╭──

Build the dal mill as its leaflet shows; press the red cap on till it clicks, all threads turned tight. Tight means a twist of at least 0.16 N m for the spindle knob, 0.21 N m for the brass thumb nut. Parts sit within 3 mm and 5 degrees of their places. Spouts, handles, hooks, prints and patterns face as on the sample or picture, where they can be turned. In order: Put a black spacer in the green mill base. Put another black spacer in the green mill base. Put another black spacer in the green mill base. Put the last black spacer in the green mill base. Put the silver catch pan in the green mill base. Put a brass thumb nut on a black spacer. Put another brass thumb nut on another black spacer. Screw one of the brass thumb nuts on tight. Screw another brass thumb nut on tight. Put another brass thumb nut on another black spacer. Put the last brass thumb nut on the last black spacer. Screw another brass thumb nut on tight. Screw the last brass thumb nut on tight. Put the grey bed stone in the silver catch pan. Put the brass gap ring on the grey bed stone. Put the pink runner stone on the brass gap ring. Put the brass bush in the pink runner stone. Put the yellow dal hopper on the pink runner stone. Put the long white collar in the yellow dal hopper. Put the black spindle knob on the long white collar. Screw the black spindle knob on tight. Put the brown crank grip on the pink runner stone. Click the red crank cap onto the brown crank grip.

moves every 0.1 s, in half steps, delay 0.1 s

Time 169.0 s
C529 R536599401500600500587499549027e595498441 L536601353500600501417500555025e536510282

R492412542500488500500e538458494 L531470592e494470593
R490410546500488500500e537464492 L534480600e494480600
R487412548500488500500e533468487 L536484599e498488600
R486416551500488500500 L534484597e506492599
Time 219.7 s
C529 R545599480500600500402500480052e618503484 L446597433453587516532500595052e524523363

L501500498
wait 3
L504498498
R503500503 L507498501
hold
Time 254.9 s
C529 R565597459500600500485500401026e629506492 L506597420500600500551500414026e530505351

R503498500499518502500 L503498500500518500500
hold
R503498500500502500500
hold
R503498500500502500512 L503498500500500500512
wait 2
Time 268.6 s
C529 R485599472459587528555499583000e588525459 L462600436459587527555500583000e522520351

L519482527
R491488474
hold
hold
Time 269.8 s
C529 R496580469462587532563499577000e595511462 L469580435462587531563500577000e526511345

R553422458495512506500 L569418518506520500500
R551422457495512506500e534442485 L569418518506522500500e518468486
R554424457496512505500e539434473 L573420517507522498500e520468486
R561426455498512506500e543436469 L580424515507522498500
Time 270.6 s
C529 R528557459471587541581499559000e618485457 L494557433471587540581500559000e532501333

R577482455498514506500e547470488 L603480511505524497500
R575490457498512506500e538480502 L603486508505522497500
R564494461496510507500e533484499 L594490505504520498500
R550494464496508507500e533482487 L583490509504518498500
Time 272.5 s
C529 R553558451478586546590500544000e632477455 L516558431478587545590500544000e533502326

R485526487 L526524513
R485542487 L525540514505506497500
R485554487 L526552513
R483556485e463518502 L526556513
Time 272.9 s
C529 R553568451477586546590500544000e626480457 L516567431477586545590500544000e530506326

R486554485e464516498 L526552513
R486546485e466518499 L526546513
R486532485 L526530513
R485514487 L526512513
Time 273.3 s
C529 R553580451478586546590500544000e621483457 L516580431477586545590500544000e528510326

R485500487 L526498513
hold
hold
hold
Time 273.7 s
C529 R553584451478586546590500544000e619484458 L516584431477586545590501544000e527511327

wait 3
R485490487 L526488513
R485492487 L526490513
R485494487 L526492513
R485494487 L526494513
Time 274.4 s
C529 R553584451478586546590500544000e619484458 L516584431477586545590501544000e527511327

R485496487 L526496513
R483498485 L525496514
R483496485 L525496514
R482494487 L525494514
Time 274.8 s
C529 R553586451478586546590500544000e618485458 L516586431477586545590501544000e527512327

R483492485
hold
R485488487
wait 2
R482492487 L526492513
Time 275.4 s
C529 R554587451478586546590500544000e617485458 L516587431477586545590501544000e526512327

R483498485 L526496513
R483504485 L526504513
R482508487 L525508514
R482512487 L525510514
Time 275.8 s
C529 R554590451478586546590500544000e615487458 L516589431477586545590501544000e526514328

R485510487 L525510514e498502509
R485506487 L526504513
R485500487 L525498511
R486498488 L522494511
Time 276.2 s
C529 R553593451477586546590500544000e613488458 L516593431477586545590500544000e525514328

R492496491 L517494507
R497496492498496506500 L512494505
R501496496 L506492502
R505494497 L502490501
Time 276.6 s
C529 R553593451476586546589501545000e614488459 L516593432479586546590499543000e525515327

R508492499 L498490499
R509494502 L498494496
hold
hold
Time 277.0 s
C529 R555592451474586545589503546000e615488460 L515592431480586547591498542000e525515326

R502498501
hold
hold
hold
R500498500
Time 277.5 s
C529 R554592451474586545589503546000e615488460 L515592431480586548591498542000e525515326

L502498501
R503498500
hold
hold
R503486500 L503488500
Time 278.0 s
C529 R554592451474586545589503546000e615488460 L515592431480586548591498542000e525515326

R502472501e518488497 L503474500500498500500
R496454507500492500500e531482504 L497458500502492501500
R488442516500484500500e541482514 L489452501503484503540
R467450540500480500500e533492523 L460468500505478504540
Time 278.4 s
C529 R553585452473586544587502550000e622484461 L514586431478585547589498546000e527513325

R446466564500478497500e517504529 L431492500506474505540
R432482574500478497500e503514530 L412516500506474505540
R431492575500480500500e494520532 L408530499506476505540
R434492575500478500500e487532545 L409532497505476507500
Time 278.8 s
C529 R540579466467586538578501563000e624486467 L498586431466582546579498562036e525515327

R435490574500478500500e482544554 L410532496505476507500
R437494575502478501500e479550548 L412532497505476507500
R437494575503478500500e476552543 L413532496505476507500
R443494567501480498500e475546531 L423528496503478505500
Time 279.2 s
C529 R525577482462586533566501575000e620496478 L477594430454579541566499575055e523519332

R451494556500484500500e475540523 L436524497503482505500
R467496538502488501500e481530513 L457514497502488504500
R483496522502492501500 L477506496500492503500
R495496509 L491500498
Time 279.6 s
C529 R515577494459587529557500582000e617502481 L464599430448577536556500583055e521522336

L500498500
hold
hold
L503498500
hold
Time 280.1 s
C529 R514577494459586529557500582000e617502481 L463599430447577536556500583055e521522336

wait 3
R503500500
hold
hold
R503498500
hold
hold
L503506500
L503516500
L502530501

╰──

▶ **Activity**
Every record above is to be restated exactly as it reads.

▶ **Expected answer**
Build the dal mill as its leaflet shows; press the red cap on till it clicks, all threads turned tight. Tight means a twist of at least 0.16 N m for the spindle knob, 0.21 N m for the brass thumb nut. Parts sit within 3 mm and 5 degrees of their places. Spouts, handles, hooks, prints and patterns face as on the sample or picture, where they can be turned. In order: Put a black spacer in the green mill base. Put another black spacer in the green mill base. Put another black spacer in the green mill base. Put the last black spacer in the green mill base. Put the silver catch pan in the green mill base. Put a brass thumb nut on a black spacer. Put another brass thumb nut on another black spacer. Screw one of the brass thumb nuts on tight. Screw another brass thumb nut on tight. Put another brass thumb nut on another black spacer. Put the last brass thumb nut on the last black spacer. Screw another brass thumb nut on tight. Screw the last brass thumb nut on tight. Put the grey bed stone in the silver catch pan. Put the brass gap ring on the grey bed stone. Put the pink runner stone on the brass gap ring. Put the brass bush in the pink runner stone. Put the yellow dal hopper on the pink runner stone. Put the long white collar in the yellow dal hopper. Put the black spindle knob on the long white collar. Screw the black spindle knob on tight. Put the brown crank grip on the pink runner stone. Click the red crank cap onto the brown crank grip.

moves every 0.1 s, in half steps, delay 0.1 s

Time 169.0 s
C529 R536599401500600500587499549027e595498441 L536601353500600501417500555025e536510282

R492412542500488500500e538458494 L531470592e494470593
R490410546500488500500e537464492 L534480600e494480600
R487412548500488500500e533468487 L536484599e498488600
R486416551500488500500 L534484597e506492599
Time 219.7 s
C529 R545599480500600500402500480052e618503484 L446597433453587516532500595052e524523363

L501500498
wait 3
L504498498
R503500503 L507498501
hold
Time 254.9 s
C529 R565597459500600500485500401026e629506492 L506597420500600500551500414026e530505351

R503498500499518502500 L503498500500518500500
hold
R503498500500502500500
hold
R503498500500502500512 L503498500500500500512
wait 2
Time 268.6 s
C529 R485599472459587528555499583000e588525459 L462600436459587527555500583000e522520351

L519482527
R491488474
hold
hold
Time 269.8 s
C529 R496580469462587532563499577000e595511462 L469580435462587531563500577000e526511345

R553422458495512506500 L569418518506520500500
R551422457495512506500e534442485 L569418518506522500500e518468486
R554424457496512505500e539434473 L573420517507522498500e520468486
R561426455498512506500e543436469 L580424515507522498500
Time 270.6 s
C529 R528557459471587541581499559000e618485457 L494557433471587540581500559000e532501333

R577482455498514506500e547470488 L603480511505524497500
R575490457498512506500e538480502 L603486508505522497500
R564494461496510507500e533484499 L594490505504520498500
R550494464496508507500e533482487 L583490509504518498500
Time 272.5 s
C529 R553558451478586546590500544000e632477455 L516558431478587545590500544000e533502326

R485526487 L526524513
R485542487 L525540514505506497500
R485554487 L526552513
R483556485e463518502 L526556513
Time 272.9 s
C529 R553568451477586546590500544000e626480457 L516567431477586545590500544000e530506326

R486554485e464516498 L526552513
R486546485e466518499 L526546513
R486532485 L526530513
R485514487 L526512513
Time 273.3 s
C529 R553580451478586546590500544000e621483457 L516580431477586545590500544000e528510326

R485500487 L526498513
hold
hold
hold
Time 273.7 s
C529 R553584451478586546590500544000e619484458 L516584431477586545590501544000e527511327

wait 3
R485490487 L526488513
R485492487 L526490513
R485494487 L526492513
R485494487 L526494513
Time 274.4 s
C529 R553584451478586546590500544000e619484458 L516584431477586545590501544000e527511327

R485496487 L526496513
R483498485 L525496514
R483496485 L525496514
R482494487 L525494514
Time 274.8 s
C529 R553586451478586546590500544000e618485458 L516586431477586545590501544000e527512327

R483492485
hold
R485488487
wait 2
R482492487 L526492513
Time 275.4 s
C529 R554587451478586546590500544000e617485458 L516587431477586545590501544000e526512327

R483498485 L526496513
R483504485 L526504513
R482508487 L525508514
R482512487 L525510514
Time 275.8 s
C529 R554590451478586546590500544000e615487458 L516589431477586545590501544000e526514328

R485510487 L525510514e498502509
R485506487 L526504513
R485500487 L525498511
R486498488 L522494511
Time 276.2 s
C529 R553593451477586546590500544000e613488458 L516593431477586545590500544000e525514328

R492496491 L517494507
R497496492498496506500 L512494505
R501496496 L506492502
R505494497 L502490501
Time 276.6 s
C529 R553593451476586546589501545000e614488459 L516593432479586546590499543000e525515327

R508492499 L498490499
R509494502 L498494496
hold
hold
Time 277.0 s
C529 R555592451474586545589503546000e615488460 L515592431480586547591498542000e525515326

R502498501
hold
hold
hold
R500498500
Time 277.5 s
C529 R554592451474586545589503546000e615488460 L515592431480586548591498542000e525515326

L502498501
R503498500
hold
hold
R503486500 L503488500
Time 278.0 s
C529 R554592451474586545589503546000e615488460 L515592431480586548591498542000e525515326

R502472501e518488497 L503474500500498500500
R496454507500492500500e531482504 L497458500502492501500
R488442516500484500500e541482514 L489452501503484503540
R467450540500480500500e533492523 L460468500505478504540
Time 278.4 s
C529 R553585452473586544587502550000e622484461 L514586431478585547589498546000e527513325

R446466564500478497500e517504529 L431492500506474505540
R432482574500478497500e503514530 L412516500506474505540
R431492575500480500500e494520532 L408530499506476505540
R434492575500478500500e487532545 L409532497505476507500
Time 278.8 s
C529 R540579466467586538578501563000e624486467 L498586431466582546579498562036e525515327

R435490574500478500500e482544554 L410532496505476507500
R437494575502478501500e479550548 L412532497505476507500
R437494575503478500500e476552543 L413532496505476507500
R443494567501480498500e475546531 L423528496503478505500
Time 279.2 s
C529 R525577482462586533566501575000e620496478 L477594430454579541566499575055e523519332

R451494556500484500500e475540523 L436524497503482505500
R467496538502488501500e481530513 L457514497502488504500
R483496522502492501500 L477506496500492503500
R495496509 L491500498
Time 279.6 s
C529 R515577494459587529557500582000e617502481 L464599430448577536556500583055e521522336

L500498500
hold
hold
L503498500
hold
Time 280.1 s
C529 R514577494459586529557500582000e617502481 L463599430447577536556500583055e521522336

wait 3
R503500500
hold
hold
R503498500
hold
hold
L503506500
L503516500
L502530501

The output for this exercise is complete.